Global map computation

Sentinel-2 imagery is organized in 100 km × 100 km tiles; a total of 18,011 tiles cover the entire landmass of the Earth, excluding Antarctica. However, depending on the ground tracks of the satellites, some tiles are covered by multiple orbits, whereas, in general, no more than two orbits are needed to get full coverage. To optimize computational overhead, we select the relevant orbits per tile by using those with the smallest number of empty pixels, according to the metadata. For every tile and relevant orbit, the ten images with least cloud cover between May and September 2020 are selected for processing.

While it only takes ≈ 2 minutes to process a single image tile with the CNN on a GeForce RTX 2080 Ti GPU, downloading the image from the Amazon Web Service S3 bucket takes about 1 minute, and loading the data into memory takes about 4 minutes. To process a full tile with all ten images per orbit takes between 1 and 2.5 hours, depending on the number of relevant orbits (one or two).

We apply only minimal post-processing and mask out built-up areas, snow, ice and permanent water bodies according to the ESA WorldCover classification58, setting their canopy height to ‘no data’ (value: 255).
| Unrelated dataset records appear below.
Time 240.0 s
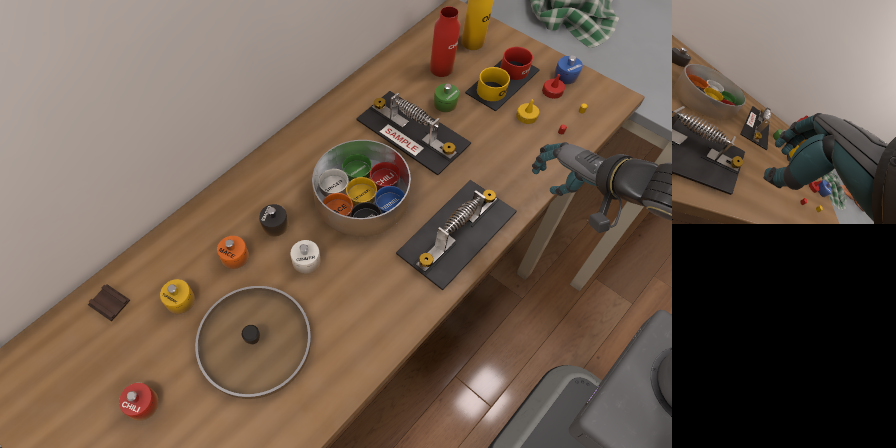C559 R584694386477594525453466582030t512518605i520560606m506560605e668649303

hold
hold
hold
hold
The canopy height product is released in the form of 3° × 3° tiles in geographic longitude/latitude, following the format of the recent ESA WorldCover product. This choice shall simplify the integration of our map into existing workflows and the intersection of the two products. Note that the statistics in the present paper were not computed from those tiles but in Gall–Peters orthographic equal-area projection with 10-m GSD for exact correspondence between pixel counts and surface areas.

Energy and carbon emissions footprint

The presented map has been computed on a GPU cluster located in Switzerland. Carbon accounting for electricity is a complex endeavour, due to differences in how electricity is produced and distributed. To put the power consumption needed to produce global maps with our method into context, we estimate carbon emissions for two scenarios, where the computation is run on Amazon Web Services (AWS) in two different locations: European Union (Stockholm) and United States East (Ohio). With ≈ 250 W to power one of our GPUs, we get a total energy consumption of 250 W × 27,000 h = 6,750 kWh for the global map. The conversion to emissions highly depends on the carbon efficiency of the local power grid. For European Union (Stockholm), we obtain an estimated 338 kg CO2-equivalent, whereas for United States East (Ohio), we obtain 3,848 kg CO2-equivalent, a difference by a factor >10. Whereas the former is comparable to driving an average car from Los Angeles to San Francisco and back (1,360 km), the latter corresponds to a round trip from Seattle (United States) to San José, Costa Rica (15,500 km). These estimates were conducted using the Machine Learning Impact calculator (ref. 59). For the carbon footprint of the current map (not produced with AWS), we estimate ≈ 729 kg CO2-equivalent, using an average of 108 g CO2-equivalent kWh−1 for Switzerland, as reported for the year 201760.

Reporting summary

Further information on research design is available in the Nature Portfolio Reporting Summary linked to this article.